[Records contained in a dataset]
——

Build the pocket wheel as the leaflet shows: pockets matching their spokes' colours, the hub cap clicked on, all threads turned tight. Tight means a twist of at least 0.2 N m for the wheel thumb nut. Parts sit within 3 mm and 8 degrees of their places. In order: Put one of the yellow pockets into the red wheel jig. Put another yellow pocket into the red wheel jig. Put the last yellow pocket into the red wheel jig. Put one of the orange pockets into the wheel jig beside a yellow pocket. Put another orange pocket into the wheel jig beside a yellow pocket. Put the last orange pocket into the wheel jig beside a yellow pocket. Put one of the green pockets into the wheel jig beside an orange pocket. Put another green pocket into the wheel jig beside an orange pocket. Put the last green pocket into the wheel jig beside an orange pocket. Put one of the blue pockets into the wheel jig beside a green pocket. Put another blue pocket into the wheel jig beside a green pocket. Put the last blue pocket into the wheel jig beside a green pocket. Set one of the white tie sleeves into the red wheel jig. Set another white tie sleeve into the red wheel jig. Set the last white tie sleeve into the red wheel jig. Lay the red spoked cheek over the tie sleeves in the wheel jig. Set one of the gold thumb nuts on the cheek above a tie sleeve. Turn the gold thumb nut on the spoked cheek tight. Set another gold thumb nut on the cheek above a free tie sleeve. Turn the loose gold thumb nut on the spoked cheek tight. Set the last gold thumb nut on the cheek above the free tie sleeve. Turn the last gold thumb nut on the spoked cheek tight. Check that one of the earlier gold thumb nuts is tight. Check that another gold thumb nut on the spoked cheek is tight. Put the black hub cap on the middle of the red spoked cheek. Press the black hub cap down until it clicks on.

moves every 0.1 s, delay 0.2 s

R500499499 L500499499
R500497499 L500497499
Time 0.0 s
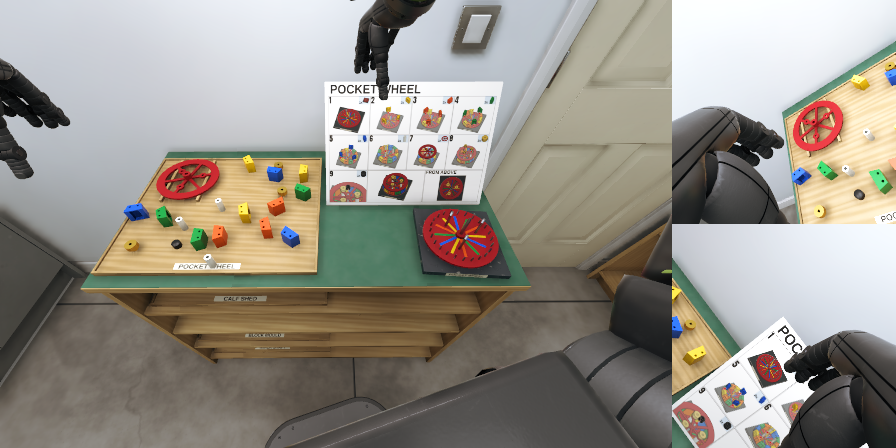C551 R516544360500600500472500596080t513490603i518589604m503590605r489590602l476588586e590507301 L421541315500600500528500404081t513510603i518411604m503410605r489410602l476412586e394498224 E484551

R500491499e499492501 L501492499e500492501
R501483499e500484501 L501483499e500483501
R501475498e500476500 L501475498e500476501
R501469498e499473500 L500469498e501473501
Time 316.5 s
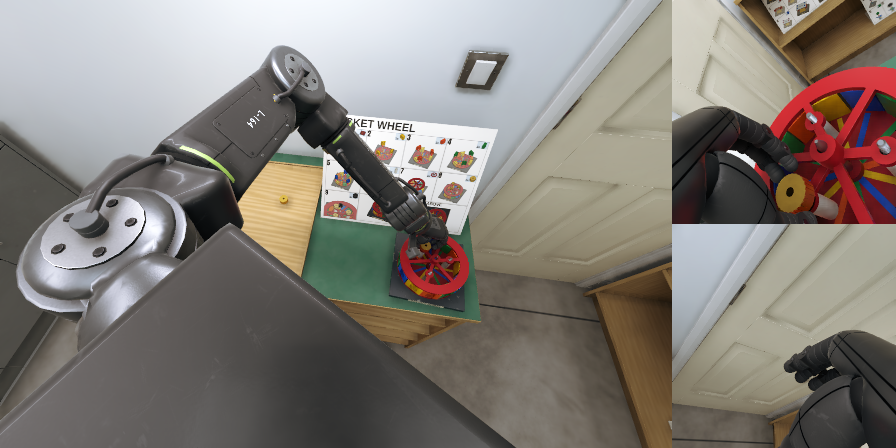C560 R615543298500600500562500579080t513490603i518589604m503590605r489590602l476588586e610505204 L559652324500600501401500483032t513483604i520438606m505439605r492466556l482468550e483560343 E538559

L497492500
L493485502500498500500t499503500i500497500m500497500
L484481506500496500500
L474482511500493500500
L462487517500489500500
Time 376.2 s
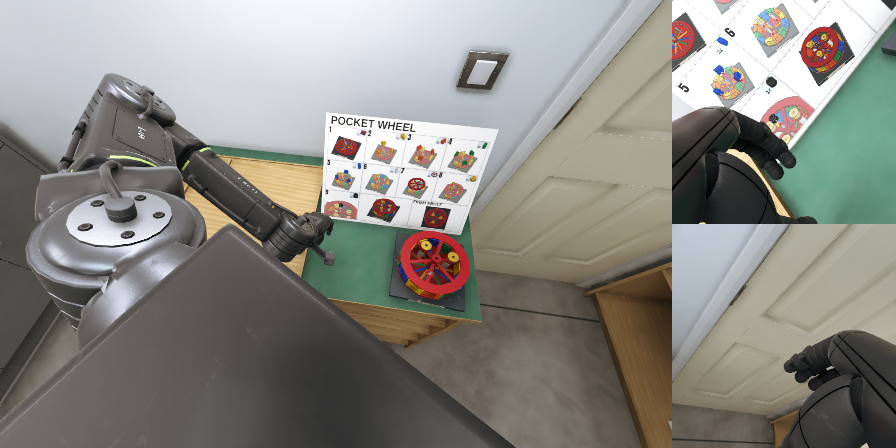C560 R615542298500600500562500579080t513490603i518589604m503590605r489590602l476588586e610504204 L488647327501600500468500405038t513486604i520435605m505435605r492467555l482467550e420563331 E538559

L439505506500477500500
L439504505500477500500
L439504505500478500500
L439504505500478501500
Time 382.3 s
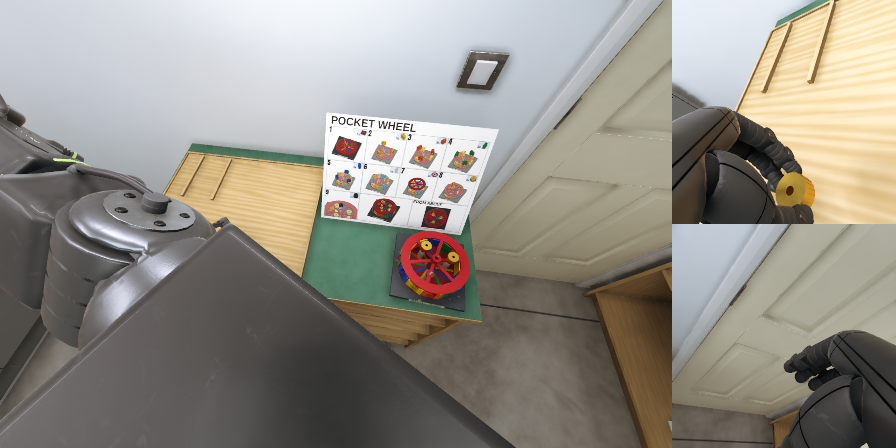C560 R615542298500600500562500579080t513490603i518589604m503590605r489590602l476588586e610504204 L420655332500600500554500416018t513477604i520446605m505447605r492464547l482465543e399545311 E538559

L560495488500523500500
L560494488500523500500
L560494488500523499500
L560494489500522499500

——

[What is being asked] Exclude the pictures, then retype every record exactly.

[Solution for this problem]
Build the pocket wheel as the leaflet shows: pockets matching their spokes' colours, the hub cap clicked on, all threads turned tight. Tight means a twist of at least 0.2 N m for the wheel thumb nut. Parts sit within 3 mm and 8 degrees of their places. In order: Put one of the yellow pockets into the red wheel jig. Put another yellow pocket into the red wheel jig. Put the last yellow pocket into the red wheel jig. Put one of the orange pockets into the wheel jig beside a yellow pocket. Put another orange pocket into the wheel jig beside a yellow pocket. Put the last orange pocket into the wheel jig beside a yellow pocket. Put one of the green pockets into the wheel jig beside an orange pocket. Put another green pocket into the wheel jig beside an orange pocket. Put the last green pocket into the wheel jig beside an orange pocket. Put one of the blue pockets into the wheel jig beside a green pocket. Put another blue pocket into the wheel jig beside a green pocket. Put the last blue pocket into the wheel jig beside a green pocket. Set one of the white tie sleeves into the red wheel jig. Set another white tie sleeve into the red wheel jig. Set the last white tie sleeve into the red wheel jig. Lay the red spoked cheek over the tie sleeves in the wheel jig. Set one of the gold thumb nuts on the cheek above a tie sleeve. Turn the gold thumb nut on the spoked cheek tight. Set another gold thumb nut on the cheek above a free tie sleeve. Turn the loose gold thumb nut on the spoked cheek tight. Set the last gold thumb nut on the cheek above the free tie sleeve. Turn the last gold thumb nut on the spoked cheek tight. Check that one of the earlier gold thumb nuts is tight. Check that another gold thumb nut on the spoked cheek is tight. Put the black hub cap on the middle of the red spoked cheek. Press the black hub cap down until it clicks on.

moves every 0.1 s, delay 0.2 s

R500499499 L500499499
R500497499 L500497499
Time 0.0 s
C551 R516544360500600500472500596080t513490603i518589604m503590605r489590602l476588586e590507301 L421541315500600500528500404081t513510603i518411604m503410605r489410602l476412586e394498224 E484551

R500491499e499492501 L501492499e500492501
R501483499e500484501 L501483499e500483501
R501475498e500476500 L501475498e500476501
R501469498e499473500 L500469498e501473501
Time 316.5 s
C560 R615543298500600500562500579080t513490603i518589604m503590605r489590602l476588586e610505204 L559652324500600501401500483032t513483604i520438606m505439605r492466556l482468550e483560343 E538559

L497492500
L493485502500498500500t499503500i500497500m500497500
L484481506500496500500
L474482511500493500500
L462487517500489500500
Time 376.2 s
C560 R615542298500600500562500579080t513490603i518589604m503590605r489590602l476588586e610504204 L488647327501600500468500405038t513486604i520435605m505435605r492467555l482467550e420563331 E538559

L439505506500477500500
L439504505500477500500
L439504505500478500500
L439504505500478501500
Time 382.3 s
C560 R615542298500600500562500579080t513490603i518589604m503590605r489590602l476588586e610504204 L420655332500600500554500416018t513477604i520446605m505447605r492464547l482465543e399545311 E538559

L560495488500523500500
L560494488500523500500
L560494488500523499500
L560494489500522499500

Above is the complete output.